Symmetric and asymmetric mVEPs yield distinct Fourier response spectra. A symmetric mVEP, which reflects equally strong cortical responses to rightward and leftward directions of motion, produces a response spectrum that is composed predominantly of even multiples of the stimulus frequency (e.g., F2, F4, F6). An asymmetric mVEP, which reflects cortical response in only one direction of motion, yields a response spectrum that is composed predominantly of odd harmonic multiples of the stimulus frequency (e.g., F1, F3, F5). Furthermore, the interocular phase of the asymmetric mVEP determines whether each eye responds to the same or different directions of motion. For instance, if both eyes respond to identical directions of motion, they will have the same phase. Conversely, if each eye produces a strong asymmetric mVEP to opposite directions of motion, the interocular phase difference of the F1 response will approximate 180°, and this will appear as a bow tie on a polar plot of amplitude and phase.

The symmetry of the mVEPs was quantified by calculating the amplitude asymmetry index, defined as F1/(F1 + F2). The asymmetry index can range from 1.0 (extremely asymmetric responses dominated by F1) to 0.0 (extremely symmetric responses dominated by F2). In all subjects, the asymmetry index and interocular phase difference in each eye did not differ between viewing with the right or left eye. We herein report the pooled data from either eye viewing. The data reported are amplitude and phase values of the channel with the highest signal-to-noise ratio and the most significant probability for the two eyes. The mean asymmetry index is the mean of the asymmetry indices measured in the left and right eyes.

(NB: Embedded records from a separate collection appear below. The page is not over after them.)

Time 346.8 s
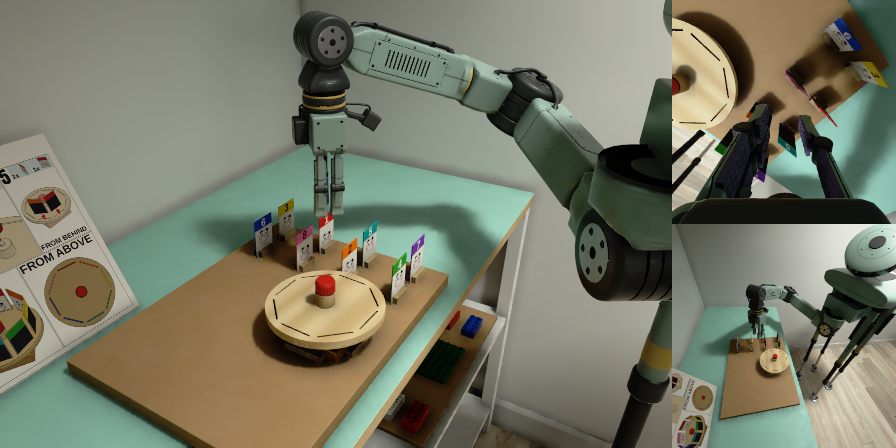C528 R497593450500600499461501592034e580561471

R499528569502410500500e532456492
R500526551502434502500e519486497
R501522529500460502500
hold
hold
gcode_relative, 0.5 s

Patient characteristics were compared using t-tests and Fisher exact tests for proportions. The mean asymmetry index and interocular phase difference were compared among the three groups (early surgery, standard surgery, and normal controls) by ANOVAs, with significance set at P < 0.05. Any significant difference was tested further by post hoc Tukey test. Mean asymmetry index and interocular phase difference of each patient was also compared to the 95% confidence interval of the control group mean.

Results

Patient Characteristics

All eight patients (100%) in early surgery and seven (88%) in standard surgery groups achieved adequate alignment (i.e., microtropia or small-angle esotropia ≤10 PD) at 8 weeks after surgery (P = 0.99). At the time of mVEP testing, one (13%) patient in each group (patients E5 and S6) had undergone a second surgery; the rest had only one surgery. Adequate alignment was achieved in seven (88%) patients in the early surgery group and in four (50%) in the standard surgery group at the time of mVEP testing (P = 0.28). Two (25%) patients in each group had significant amblyopia with interocular acuity difference ≥0.3 logMAR. Four (50%) patients in the early surgery and five (63%) in the standard surgery groups had Lang stereopsis of 600 seconds of arc or better (P = 0.99). Lang stereopsis was absent or was not measurable in the other patients because of poor cooperation. One (13%) patient in each group had dissociated vertical deviation.

Motion VEP Polar Plots

The mean age at mVEP testing was 27.4 ± 3.2 months (median, 30 mo: range, 24–30) in the control subjects, 25.8 ± 1.0 months (median, 26.0 mo; range, 24–27) in the early surgery group, and 26.0 ± 2.1 months (median, 25.5 mo; range, 24–30) in the standard surgery group (ANOVA, P = 0.35). Representative mVEP responses of individual subjects from each group are shown in the polar plots of Figure 1. Each vector is an individual response from a 10-second trial while viewing monocularly with the right or left eye. The length of the vector depicts amplitude (in microvolts) and the direction indicates phase (0–360°). The left graphs are plots of the first-harmonic (F1, asymmetric) responses and the right are of the second harmonic (F2, symmetric) responses. Note that the control subject (top) and patient with early surgery (middle) exhibited weak F1 but robust F2 amplitudes, with the phases of the responses congregating within similar angles for the right and left eyes. Similar findings were recorded in each of the other six control subjects and the other seven patients with early surgery (not shown).

Figure 1.

Figure 1

Polar plots of mVEP amplitude (4 μV, full scale) and phase in normal control subjects (top) and in patients who underwent early surgery (middle) or standard surgery (bottom). Each vector is an individual response from a 10-second trial while viewing monocularly with the right or left eye. The length of the vector depicts amplitude (in micro-volts) and the direction indicates phase (0–360°). F1, first harmonic response; F2, second harmonic response. Control subject and patient with early surgery had smaller F1 but larger F2 responses, with the phases of the responses for the right and left eyes congregated in roughly the same direction. Patient with standard surgery had larger F1 but smaller F2 responses, with the phases of the response for the right and left eyes in opposite directions (approximately 180° out of phase).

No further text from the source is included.